Acquired resistance and intrinsic to sorafenib therapy represents a major hurdle in improving the management of advanced hepatocellular carcinoma (HCC), which has been recently shown to be associated with the emergence of liver cancer stem cells (CSCs). However, it remains largely unknown whether and how histone posttranslational modifications, especially H3K27me3, are causally linked to the maintenance of self-renewal ability in sorafenib-resistant HCC. Here, we found that NOTCH1 signaling was activated in sorafenib-resistant HCC cells and NOTCH1 activation conferred hepatoma cells sorafenib resistance through enhanced self-renewal and tumorigenecity. Besides, the overexpression of EZH2 was required for the emergence of cancer stem cells following prolonged sorafenib treatment. As such, modulating EZH2 expression or activity suppressed activation of NOTCH1 pathway by elevating the expression of NOTCH1-related microRNAs, hsa-miR-21-5p and has-miR-26a-1-5p, via H3K27me3, and consequently weakened self-renewal ability and tumorigenecity and restored the anti-tumor effects of sorafenib. Overall, our results highlight the role of EZH2/NICD1 axis, and also suggest that EZH2 and NOTCH1 pathway are rational targets for therapeutic intervention in sorafenib-resistant HCC.

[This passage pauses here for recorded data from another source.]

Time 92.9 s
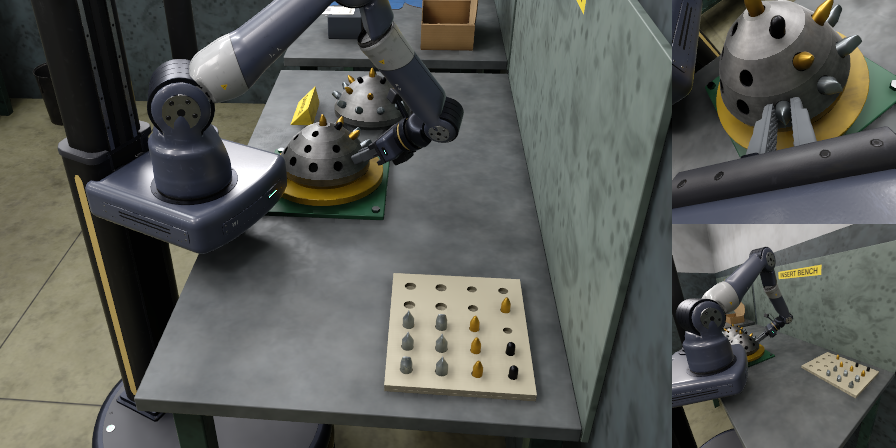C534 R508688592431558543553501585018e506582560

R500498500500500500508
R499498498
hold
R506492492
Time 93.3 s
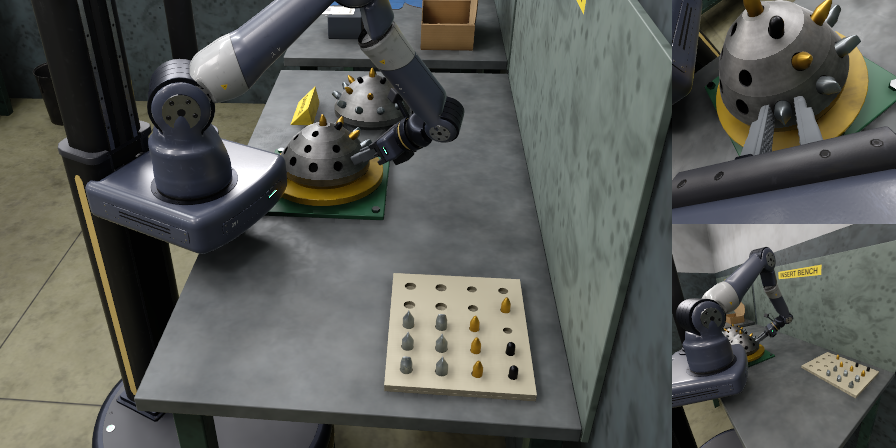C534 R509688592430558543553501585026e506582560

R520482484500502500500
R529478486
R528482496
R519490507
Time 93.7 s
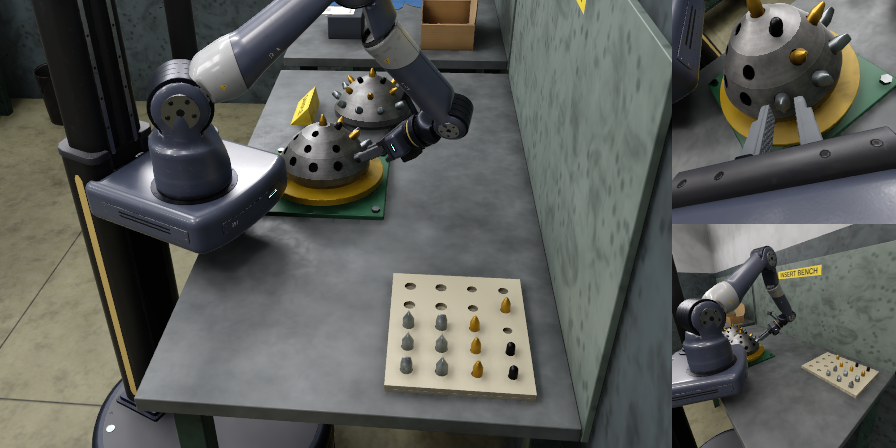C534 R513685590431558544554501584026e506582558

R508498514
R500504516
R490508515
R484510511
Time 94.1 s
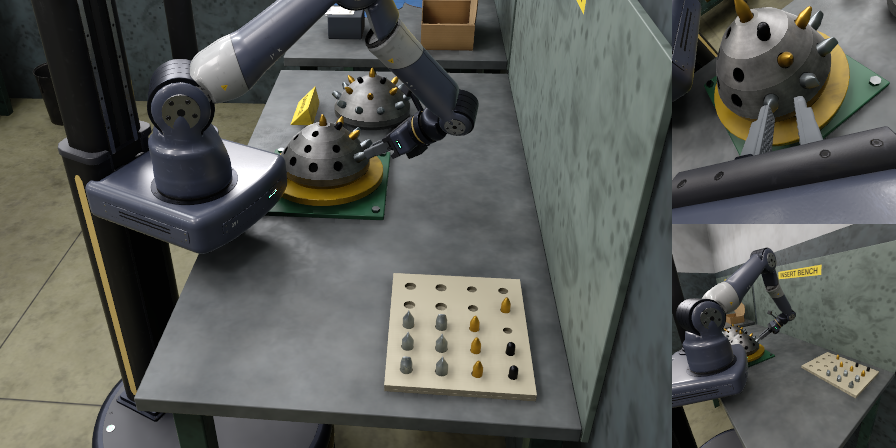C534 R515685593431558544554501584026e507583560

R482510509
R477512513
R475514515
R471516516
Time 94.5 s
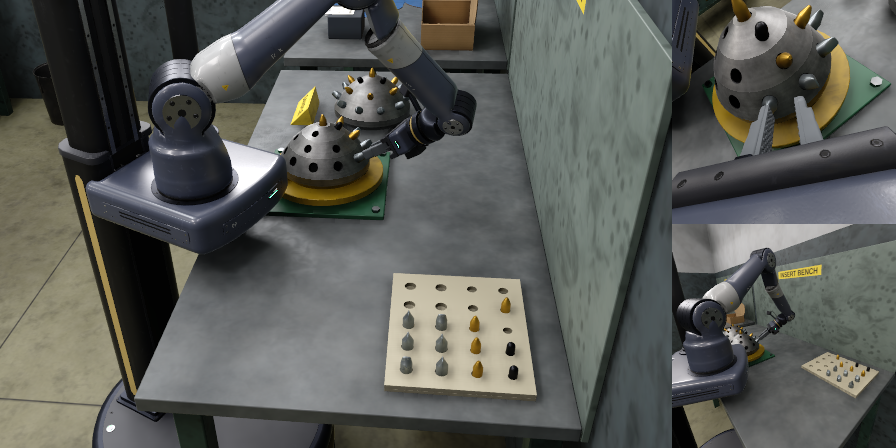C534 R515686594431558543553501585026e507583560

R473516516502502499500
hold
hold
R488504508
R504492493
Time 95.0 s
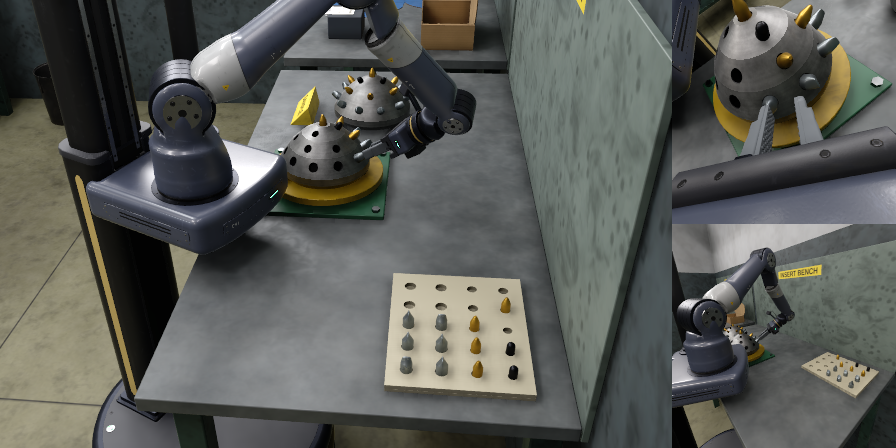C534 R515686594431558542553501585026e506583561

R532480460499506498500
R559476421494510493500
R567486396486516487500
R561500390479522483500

获得性耐药和索拉非尼疗法固有的特点是改善晚期肝细胞癌（HCC）管理的主要障碍，最近已证明这与肝癌干细胞（CSC）的出现有关。然而，仍然不清楚组蛋白的翻译后修饰，特别是H3K27me3，是否与维持索拉非尼耐药的HCC的自我更新能力有因果关系。在这里，我们发现NOTCH1信号在索拉非尼耐药HCC细胞中被激活，并且NOTCH1激活通过增强的自我更新和致瘤性赋予了肝癌细胞索拉非尼耐药性。此外，长时间的索拉非尼治疗后癌干细胞的出现需要EZH2的过表达。因此，通过H3K27me3，从而削弱了自我更新能力和致瘤性，并恢复了索拉非尼的抗肿瘤作用。总体而言，我们的结果突出了EZH2 / NICD1轴的作用，也表明EZH2和NOTCH1途径是索拉非尼耐药肝癌治疗干预的合理靶点。